To see what happens, in short, using (so Cornelius guesses) cats and dogs for the purpose. In this, the Queen speaks for a long line of future scientists. I wish that Cornelius could be said to be doing the same for his profession, when he tells her

         Your highness
Shall from this practice but make hard your heart.

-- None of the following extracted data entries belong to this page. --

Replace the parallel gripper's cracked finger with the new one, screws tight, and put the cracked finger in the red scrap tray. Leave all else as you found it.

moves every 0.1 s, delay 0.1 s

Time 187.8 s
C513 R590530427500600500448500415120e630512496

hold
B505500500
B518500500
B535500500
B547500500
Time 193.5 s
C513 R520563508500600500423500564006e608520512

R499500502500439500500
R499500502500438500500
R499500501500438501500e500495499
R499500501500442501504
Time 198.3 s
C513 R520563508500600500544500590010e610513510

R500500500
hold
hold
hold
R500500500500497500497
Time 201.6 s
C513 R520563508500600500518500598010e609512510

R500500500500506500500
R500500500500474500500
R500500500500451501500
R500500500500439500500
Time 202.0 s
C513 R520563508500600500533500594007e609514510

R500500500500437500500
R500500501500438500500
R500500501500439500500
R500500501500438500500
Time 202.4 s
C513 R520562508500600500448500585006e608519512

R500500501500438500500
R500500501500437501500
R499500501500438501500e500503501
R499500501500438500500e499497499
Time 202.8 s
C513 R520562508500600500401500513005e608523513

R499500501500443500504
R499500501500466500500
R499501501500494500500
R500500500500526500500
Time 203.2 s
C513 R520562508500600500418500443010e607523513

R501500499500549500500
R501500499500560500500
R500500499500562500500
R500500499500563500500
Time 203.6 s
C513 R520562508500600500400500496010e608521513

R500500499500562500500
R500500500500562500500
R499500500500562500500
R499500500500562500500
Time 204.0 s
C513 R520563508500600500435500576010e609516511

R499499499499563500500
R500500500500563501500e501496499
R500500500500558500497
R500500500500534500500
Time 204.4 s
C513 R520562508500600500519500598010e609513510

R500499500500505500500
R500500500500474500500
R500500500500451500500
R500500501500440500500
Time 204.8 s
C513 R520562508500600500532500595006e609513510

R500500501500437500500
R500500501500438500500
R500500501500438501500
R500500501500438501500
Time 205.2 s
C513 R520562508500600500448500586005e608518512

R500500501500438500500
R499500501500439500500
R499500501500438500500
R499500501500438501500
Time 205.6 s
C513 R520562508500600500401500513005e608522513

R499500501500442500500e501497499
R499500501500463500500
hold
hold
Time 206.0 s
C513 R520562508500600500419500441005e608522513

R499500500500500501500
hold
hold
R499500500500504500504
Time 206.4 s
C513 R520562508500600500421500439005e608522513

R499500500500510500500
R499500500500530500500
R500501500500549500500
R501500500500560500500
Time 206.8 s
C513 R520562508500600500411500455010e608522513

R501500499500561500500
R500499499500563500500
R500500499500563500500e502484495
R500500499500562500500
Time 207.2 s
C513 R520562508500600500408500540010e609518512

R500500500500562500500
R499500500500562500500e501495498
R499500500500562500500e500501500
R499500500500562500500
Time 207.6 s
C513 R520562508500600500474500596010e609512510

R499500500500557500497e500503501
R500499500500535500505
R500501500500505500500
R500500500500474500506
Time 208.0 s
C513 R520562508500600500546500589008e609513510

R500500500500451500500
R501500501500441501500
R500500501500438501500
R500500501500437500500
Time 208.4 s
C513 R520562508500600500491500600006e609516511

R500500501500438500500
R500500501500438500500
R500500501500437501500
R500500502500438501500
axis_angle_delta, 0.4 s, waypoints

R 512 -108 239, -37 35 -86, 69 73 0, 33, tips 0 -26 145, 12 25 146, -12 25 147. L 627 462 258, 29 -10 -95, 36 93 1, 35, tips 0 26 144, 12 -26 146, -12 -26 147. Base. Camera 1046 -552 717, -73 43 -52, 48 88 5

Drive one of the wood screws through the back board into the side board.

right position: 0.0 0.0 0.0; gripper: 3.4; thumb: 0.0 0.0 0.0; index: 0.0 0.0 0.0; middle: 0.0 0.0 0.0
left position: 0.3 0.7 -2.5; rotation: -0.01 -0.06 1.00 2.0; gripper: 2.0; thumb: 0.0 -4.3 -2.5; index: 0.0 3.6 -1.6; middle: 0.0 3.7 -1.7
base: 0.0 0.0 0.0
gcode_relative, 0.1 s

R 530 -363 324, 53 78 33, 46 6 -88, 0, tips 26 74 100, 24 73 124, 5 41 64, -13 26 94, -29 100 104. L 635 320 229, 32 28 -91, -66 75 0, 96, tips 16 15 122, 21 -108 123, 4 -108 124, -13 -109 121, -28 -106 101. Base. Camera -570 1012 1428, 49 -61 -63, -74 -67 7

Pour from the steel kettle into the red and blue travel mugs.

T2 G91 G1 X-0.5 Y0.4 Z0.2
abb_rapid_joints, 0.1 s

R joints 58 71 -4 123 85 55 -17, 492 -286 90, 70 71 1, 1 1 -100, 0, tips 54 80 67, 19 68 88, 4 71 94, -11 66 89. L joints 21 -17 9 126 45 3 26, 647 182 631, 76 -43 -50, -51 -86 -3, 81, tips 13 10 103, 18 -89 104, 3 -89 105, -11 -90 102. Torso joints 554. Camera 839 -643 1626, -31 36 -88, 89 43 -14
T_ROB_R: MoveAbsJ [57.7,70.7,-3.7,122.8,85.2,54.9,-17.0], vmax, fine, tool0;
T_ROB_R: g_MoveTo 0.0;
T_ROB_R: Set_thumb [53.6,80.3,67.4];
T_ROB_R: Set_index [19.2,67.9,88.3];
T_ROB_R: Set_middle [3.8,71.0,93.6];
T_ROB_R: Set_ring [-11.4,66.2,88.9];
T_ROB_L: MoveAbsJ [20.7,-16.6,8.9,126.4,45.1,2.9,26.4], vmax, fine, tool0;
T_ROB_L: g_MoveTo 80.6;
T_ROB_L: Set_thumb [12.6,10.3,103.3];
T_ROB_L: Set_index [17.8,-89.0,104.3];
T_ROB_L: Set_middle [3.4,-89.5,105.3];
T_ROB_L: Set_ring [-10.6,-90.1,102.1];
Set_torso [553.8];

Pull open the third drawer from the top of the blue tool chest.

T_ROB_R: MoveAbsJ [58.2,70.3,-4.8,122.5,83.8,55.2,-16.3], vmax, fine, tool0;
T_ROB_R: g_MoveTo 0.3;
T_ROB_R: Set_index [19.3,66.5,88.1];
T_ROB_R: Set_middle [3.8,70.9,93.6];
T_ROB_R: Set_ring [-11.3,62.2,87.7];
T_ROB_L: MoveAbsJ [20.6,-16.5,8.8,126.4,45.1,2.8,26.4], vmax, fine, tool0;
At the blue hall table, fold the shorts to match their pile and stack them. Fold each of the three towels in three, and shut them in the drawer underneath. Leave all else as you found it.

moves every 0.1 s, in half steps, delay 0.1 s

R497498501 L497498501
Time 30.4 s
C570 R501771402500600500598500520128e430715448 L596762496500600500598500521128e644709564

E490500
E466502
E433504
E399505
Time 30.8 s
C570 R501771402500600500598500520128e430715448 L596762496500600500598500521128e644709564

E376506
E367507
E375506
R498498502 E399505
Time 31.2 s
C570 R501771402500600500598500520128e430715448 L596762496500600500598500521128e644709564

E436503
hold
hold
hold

“Shall … but ..”: he means that the only certain result of the Queen’s studies will be to diminish her humanity (‘shall’ being used in the common Shakespearean sense of ‘must’ or ‘will necessarily’, and ‘but’ in the sense ‘only’). So Cornelius, like Boswell, puts animals into the same moral space as humans, where indeed they belong: as we treat the one, so may we be expected to treat the other. The Queen impatiently dismisses his scruples: “O, content thee!” – in other words, ‘Dry up!’ And although such a research project would be characteristic of her (she’s of the wicked step-mother class), the Queen is not really engaged in it at all. Rather than knowledge, her mind is on her career, or her son’s career. (How far she’s in this way anticipating that long line of scientists again here, I can’t say.) Her intention is to clear his path to the throne with poison.

Samuel Johnson’s notes to Shakespeare are in general aimed at clarifying obscurities in the text, or suggesting emendations, but what Cornelius says moves him so much that he puts aside the textual critic and speaks as a moralist or simply as a man:

There is in this passage nothing that much requires a note, yet I cannot forbear to push it forward into observation. The thought would probably have been more amplified, had our author lived to be shocked with such experiments as have been published in later times, by a race of men that have practised tortures without pity, and related them without shame, and are yet suffered to erect their heads among human beings.

It’s a case which he had argued more discursively in one of his weekly Idler essays (5 August, 1758), but now, in the little space proper to a textual note, he puts it with extraordinary conciseness and anger. So strongly does he believe these men to have compromised their humanity by what they do, that in his last few words he separates them from the class “human beings” altogether. It’s a strange and sinister image: the men standing upright, as amoral aliens, among gatherings of ordinarily decent people.

This, Johnson implies, is what “our author” himself would have felt, had he lived into the science-crazed eighteenth century. He brings the huge moral authority of Shakespeare as a testimonial to his case, as I do that of Samuel Johnson. Meanwhile, Cornelius spoils the Queen’s supposed researches by substituting harmless soporifics for the wished-for poisons. In this way he sets an early example of peaceable sabotage, and ensures that the story has a happy ending. All four of us can be content with that.



The quotations from Boswell’s Life of Johnson come from the years 1783 and 1777: in the Oxford University Press edition of 1953, they’re at pp.1217 and 876.

For Dr Johnson in England, England (Vintage Books 2012), see p.142: in the ghastly simulacrum of England which Sir Jack Pitman (a vainglorious businessman of the Donald Trump variety) creates on the Isle of Wight, Dr Johnson is seen introducing visitors to “the Dining Experience at the Cheshire Cheese”.

The bust by Nollekens as shown is from the Yale Center for British Art. The statue of Hodge was made by Jon Bickley, and placed in Gough Square in 1997.